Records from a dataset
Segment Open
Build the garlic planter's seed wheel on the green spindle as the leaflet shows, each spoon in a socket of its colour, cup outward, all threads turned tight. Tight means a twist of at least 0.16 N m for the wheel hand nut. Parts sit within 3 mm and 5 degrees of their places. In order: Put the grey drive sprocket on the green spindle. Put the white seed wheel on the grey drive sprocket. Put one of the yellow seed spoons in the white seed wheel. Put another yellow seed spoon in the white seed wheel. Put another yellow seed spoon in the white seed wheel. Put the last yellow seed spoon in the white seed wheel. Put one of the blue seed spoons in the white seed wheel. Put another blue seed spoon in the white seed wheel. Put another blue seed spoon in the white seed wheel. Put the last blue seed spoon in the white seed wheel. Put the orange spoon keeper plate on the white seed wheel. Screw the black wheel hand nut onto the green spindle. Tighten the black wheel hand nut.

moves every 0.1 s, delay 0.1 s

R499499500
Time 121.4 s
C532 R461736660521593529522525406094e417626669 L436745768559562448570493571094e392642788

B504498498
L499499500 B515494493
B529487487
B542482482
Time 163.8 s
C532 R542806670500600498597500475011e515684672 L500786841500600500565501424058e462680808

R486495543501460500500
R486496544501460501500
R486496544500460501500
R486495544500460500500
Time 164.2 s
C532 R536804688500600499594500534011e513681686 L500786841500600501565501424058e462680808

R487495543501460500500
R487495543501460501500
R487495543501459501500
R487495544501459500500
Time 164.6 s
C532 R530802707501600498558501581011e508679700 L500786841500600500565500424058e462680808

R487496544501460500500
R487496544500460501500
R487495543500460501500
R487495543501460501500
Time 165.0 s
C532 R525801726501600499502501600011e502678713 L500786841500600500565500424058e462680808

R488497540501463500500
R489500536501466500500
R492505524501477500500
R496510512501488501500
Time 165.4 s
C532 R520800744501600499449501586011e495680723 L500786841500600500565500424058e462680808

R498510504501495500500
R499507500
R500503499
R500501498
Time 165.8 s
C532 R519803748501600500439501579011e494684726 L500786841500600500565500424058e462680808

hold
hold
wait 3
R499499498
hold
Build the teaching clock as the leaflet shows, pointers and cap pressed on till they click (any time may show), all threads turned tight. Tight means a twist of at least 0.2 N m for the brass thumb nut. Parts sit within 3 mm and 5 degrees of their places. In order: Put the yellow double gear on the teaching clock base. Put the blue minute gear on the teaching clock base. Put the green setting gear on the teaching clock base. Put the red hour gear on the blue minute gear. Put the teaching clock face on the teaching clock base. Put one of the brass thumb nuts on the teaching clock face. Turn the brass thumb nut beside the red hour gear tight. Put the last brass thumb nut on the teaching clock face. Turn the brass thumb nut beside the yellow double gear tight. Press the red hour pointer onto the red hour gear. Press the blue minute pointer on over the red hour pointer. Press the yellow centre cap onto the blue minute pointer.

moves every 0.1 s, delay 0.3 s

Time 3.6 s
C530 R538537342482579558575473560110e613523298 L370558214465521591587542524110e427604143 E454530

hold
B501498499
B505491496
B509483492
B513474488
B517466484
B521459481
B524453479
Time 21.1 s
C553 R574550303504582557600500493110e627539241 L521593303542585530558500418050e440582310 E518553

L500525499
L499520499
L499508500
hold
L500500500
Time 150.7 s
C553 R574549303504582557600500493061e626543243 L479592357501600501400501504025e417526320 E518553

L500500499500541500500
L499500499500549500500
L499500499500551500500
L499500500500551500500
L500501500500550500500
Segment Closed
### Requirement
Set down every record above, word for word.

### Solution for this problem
Build the garlic planter's seed wheel on the green spindle as the leaflet shows, each spoon in a socket of its colour, cup outward, all threads turned tight. Tight means a twist of at least 0.16 N m for the wheel hand nut. Parts sit within 3 mm and 5 degrees of their places. In order: Put the grey drive sprocket on the green spindle. Put the white seed wheel on the grey drive sprocket. Put one of the yellow seed spoons in the white seed wheel. Put another yellow seed spoon in the white seed wheel. Put another yellow seed spoon in the white seed wheel. Put the last yellow seed spoon in the white seed wheel. Put one of the blue seed spoons in the white seed wheel. Put another blue seed spoon in the white seed wheel. Put another blue seed spoon in the white seed wheel. Put the last blue seed spoon in the white seed wheel. Put the orange spoon keeper plate on the white seed wheel. Screw the black wheel hand nut onto the green spindle. Tighten the black wheel hand nut.

moves every 0.1 s, delay 0.1 s

R499499500
Time 121.4 s
C532 R461736660521593529522525406094e417626669 L436745768559562448570493571094e392642788

B504498498
L499499500 B515494493
B529487487
B542482482
Time 163.8 s
C532 R542806670500600498597500475011e515684672 L500786841500600500565501424058e462680808

R486495543501460500500
R486496544501460501500
R486496544500460501500
R486495544500460500500
Time 164.2 s
C532 R536804688500600499594500534011e513681686 L500786841500600501565501424058e462680808

R487495543501460500500
R487495543501460501500
R487495543501459501500
R487495544501459500500
Time 164.6 s
C532 R530802707501600498558501581011e508679700 L500786841500600500565500424058e462680808

R487496544501460500500
R487496544500460501500
R487495543500460501500
R487495543501460501500
Time 165.0 s
C532 R525801726501600499502501600011e502678713 L500786841500600500565500424058e462680808

R488497540501463500500
R489500536501466500500
R492505524501477500500
R496510512501488501500
Time 165.4 s
C532 R520800744501600499449501586011e495680723 L500786841500600500565500424058e462680808

R498510504501495500500
R499507500
R500503499
R500501498
Time 165.8 s
C532 R519803748501600500439501579011e494684726 L500786841500600500565500424058e462680808

hold
hold
wait 3
R499499498
hold
Build the teaching clock as the leaflet shows, pointers and cap pressed on till they click (any time may show), all threads turned tight. Tight means a twist of at least 0.2 N m for the brass thumb nut. Parts sit within 3 mm and 5 degrees of their places. In order: Put the yellow double gear on the teaching clock base. Put the blue minute gear on the teaching clock base. Put the green setting gear on the teaching clock base. Put the red hour gear on the blue minute gear. Put the teaching clock face on the teaching clock base. Put one of the brass thumb nuts on the teaching clock face. Turn the brass thumb nut beside the red hour gear tight. Put the last brass thumb nut on the teaching clock face. Turn the brass thumb nut beside the yellow double gear tight. Press the red hour pointer onto the red hour gear. Press the blue minute pointer on over the red hour pointer. Press the yellow centre cap onto the blue minute pointer.

moves every 0.1 s, delay 0.3 s

Time 3.6 s
C530 R538537342482579558575473560110e613523298 L370558214465521591587542524110e427604143 E454530

hold
B501498499
B505491496
B509483492
B513474488
B517466484
B521459481
B524453479
Time 21.1 s
C553 R574550303504582557600500493110e627539241 L521593303542585530558500418050e440582310 E518553

L500525499
L499520499
L499508500
hold
L500500500
Time 150.7 s
C553 R574549303504582557600500493061e626543243 L479592357501600501400501504025e417526320 E518553

L500500499500541500500
L499500499500549500500
L499500499500551500500
L499500500500551500500
L500501500500550500500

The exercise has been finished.